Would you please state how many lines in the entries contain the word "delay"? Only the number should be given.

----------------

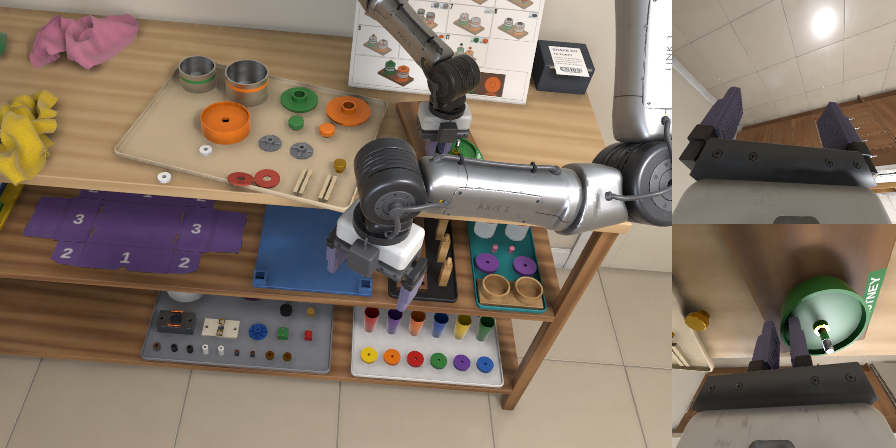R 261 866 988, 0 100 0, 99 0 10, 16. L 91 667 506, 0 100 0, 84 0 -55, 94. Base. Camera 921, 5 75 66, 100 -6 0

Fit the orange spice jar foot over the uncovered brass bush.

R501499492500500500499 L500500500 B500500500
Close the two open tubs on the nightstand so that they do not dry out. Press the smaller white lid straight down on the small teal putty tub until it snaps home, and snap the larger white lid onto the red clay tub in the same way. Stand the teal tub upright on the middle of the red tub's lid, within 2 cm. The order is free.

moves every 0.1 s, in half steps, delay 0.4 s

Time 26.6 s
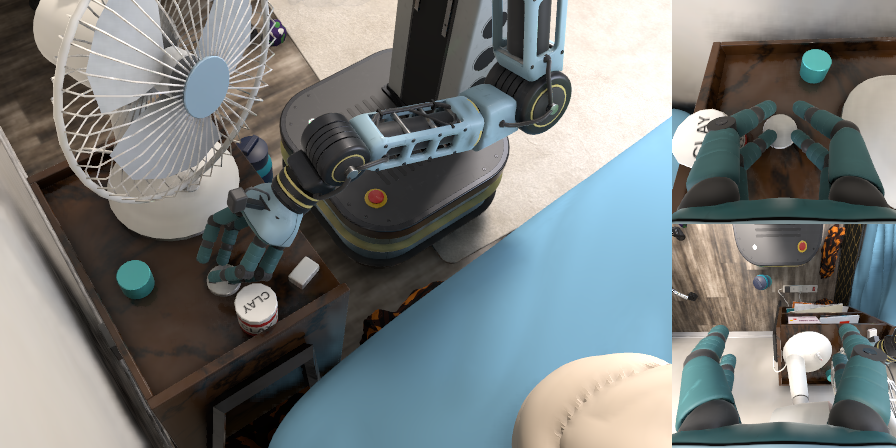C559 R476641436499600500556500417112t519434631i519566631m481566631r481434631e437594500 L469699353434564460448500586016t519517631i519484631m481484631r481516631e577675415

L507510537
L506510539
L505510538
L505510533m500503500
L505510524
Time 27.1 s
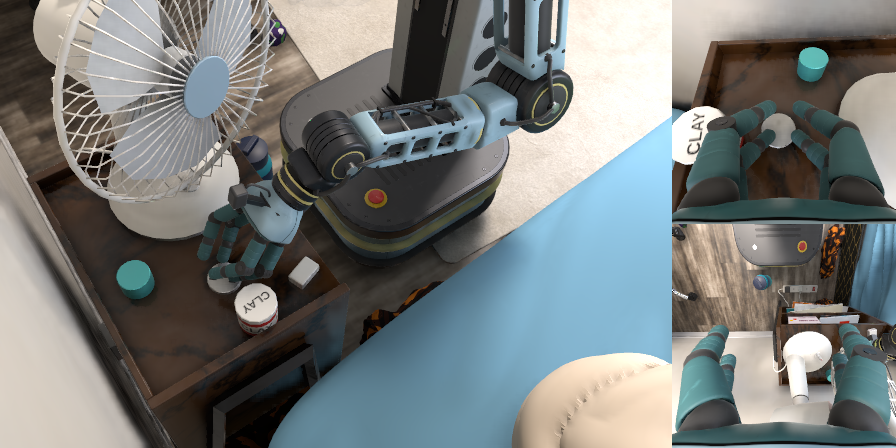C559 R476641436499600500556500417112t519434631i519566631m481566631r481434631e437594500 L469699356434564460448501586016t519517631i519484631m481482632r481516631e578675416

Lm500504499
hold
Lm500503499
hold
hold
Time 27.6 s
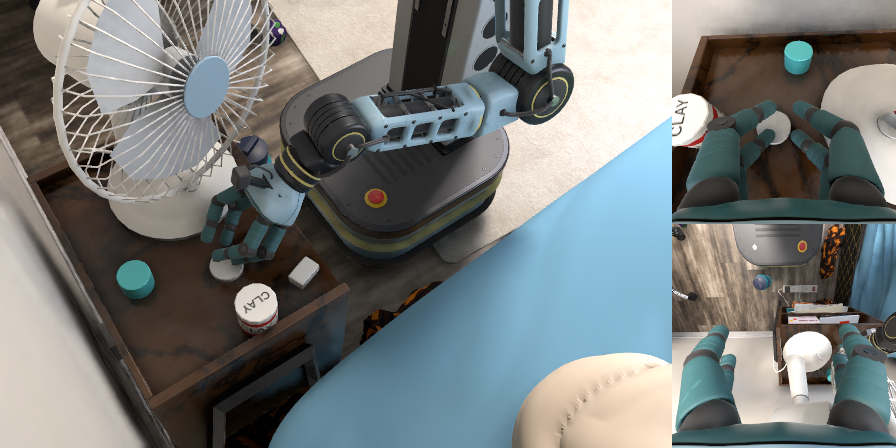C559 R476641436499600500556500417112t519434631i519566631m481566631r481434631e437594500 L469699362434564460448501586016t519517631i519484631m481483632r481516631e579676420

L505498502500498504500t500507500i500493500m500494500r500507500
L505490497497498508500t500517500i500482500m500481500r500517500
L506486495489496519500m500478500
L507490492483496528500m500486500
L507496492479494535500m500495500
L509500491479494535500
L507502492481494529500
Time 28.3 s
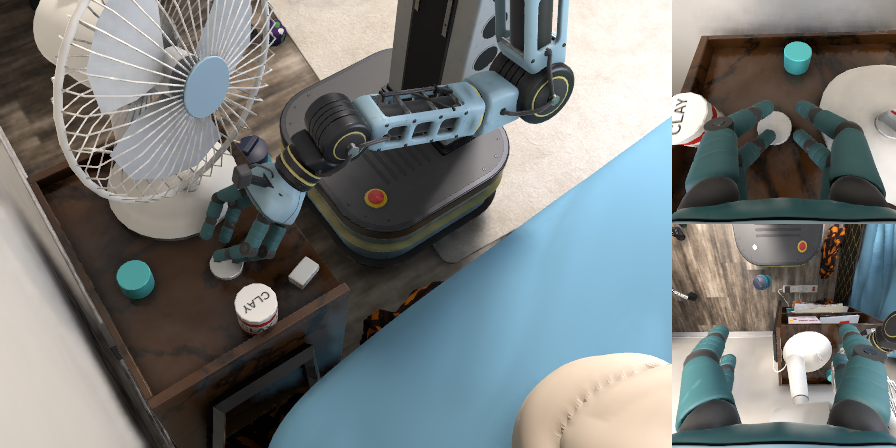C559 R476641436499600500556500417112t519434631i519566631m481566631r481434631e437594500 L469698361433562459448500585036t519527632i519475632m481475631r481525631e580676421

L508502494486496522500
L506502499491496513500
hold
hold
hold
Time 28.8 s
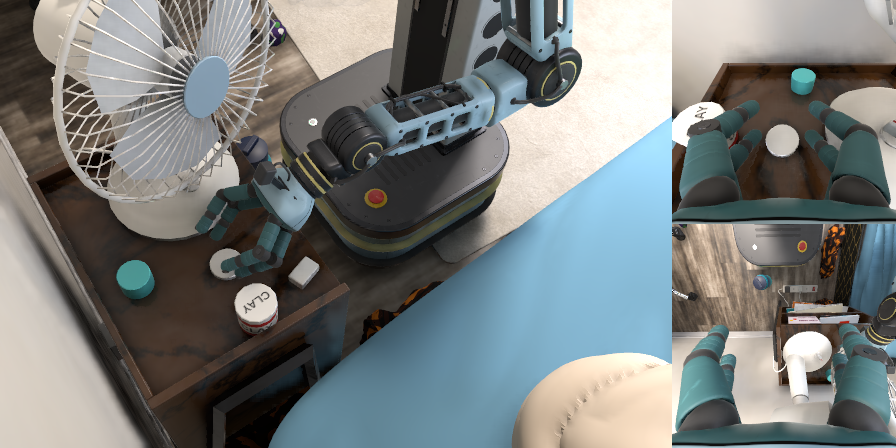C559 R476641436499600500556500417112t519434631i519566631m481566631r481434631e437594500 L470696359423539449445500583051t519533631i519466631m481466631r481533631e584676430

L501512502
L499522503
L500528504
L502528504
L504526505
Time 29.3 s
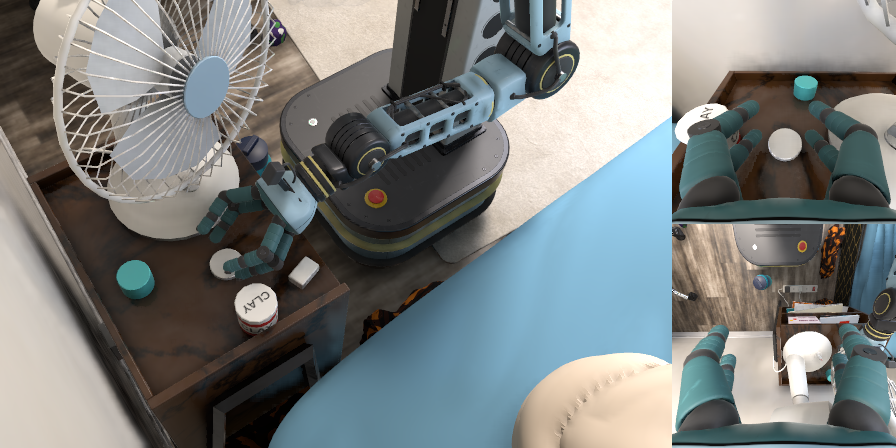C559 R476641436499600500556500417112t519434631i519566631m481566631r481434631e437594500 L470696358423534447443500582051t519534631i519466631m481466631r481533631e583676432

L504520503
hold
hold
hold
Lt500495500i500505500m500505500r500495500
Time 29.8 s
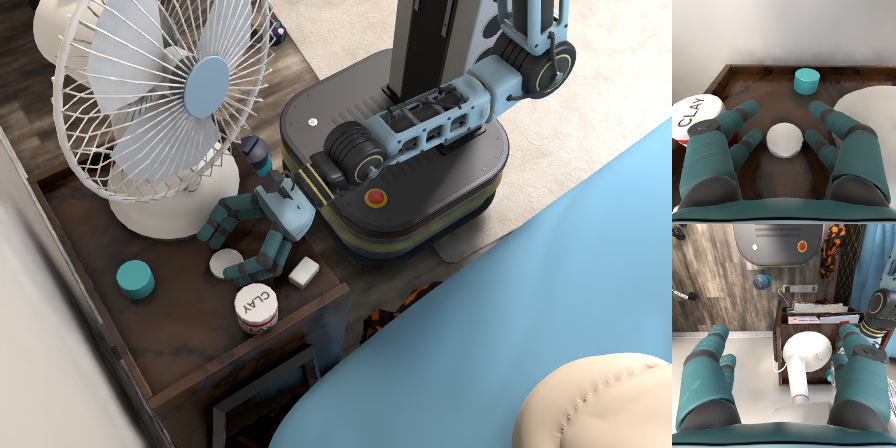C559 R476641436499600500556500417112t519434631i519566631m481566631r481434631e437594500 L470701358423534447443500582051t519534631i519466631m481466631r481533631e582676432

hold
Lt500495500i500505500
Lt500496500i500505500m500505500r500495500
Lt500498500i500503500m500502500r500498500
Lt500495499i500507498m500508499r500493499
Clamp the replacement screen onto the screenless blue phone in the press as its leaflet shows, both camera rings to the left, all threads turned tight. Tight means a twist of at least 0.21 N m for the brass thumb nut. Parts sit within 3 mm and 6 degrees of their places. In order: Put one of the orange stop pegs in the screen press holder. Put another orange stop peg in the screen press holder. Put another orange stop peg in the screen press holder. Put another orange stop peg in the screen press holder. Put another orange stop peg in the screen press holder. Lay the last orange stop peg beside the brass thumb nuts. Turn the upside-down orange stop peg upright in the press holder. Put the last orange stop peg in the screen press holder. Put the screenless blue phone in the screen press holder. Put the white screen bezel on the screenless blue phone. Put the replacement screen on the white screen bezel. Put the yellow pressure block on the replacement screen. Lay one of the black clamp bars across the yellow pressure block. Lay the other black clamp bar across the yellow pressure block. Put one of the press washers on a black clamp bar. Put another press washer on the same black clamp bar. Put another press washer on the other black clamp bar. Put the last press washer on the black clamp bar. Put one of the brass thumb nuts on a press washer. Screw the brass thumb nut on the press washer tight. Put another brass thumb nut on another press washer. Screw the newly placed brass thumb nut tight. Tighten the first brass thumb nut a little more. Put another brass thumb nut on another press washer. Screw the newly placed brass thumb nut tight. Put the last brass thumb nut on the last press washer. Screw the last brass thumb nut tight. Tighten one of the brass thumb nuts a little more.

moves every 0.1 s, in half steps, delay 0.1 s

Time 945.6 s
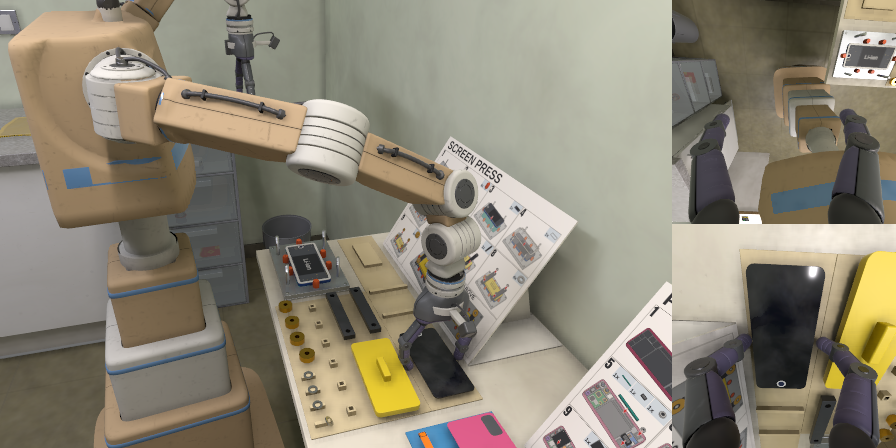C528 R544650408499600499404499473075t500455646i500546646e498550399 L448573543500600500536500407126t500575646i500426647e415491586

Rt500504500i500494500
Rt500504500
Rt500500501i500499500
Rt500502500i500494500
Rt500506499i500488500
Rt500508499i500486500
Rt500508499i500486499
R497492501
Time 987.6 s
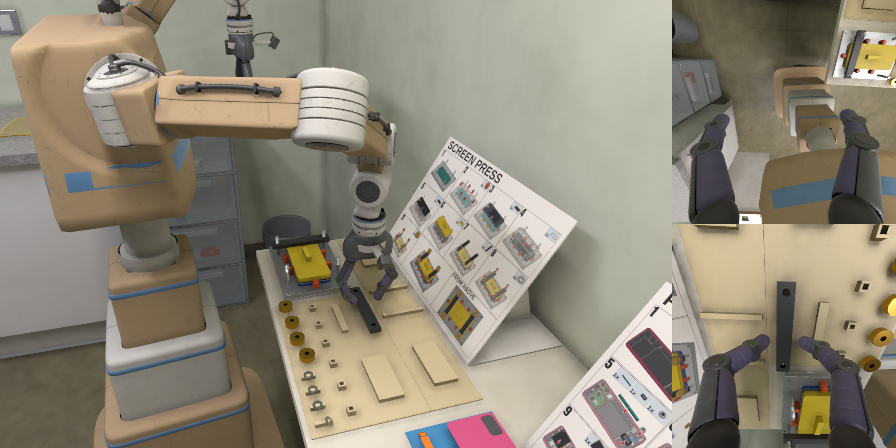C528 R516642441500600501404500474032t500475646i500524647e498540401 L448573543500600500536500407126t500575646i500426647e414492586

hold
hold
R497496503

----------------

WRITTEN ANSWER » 2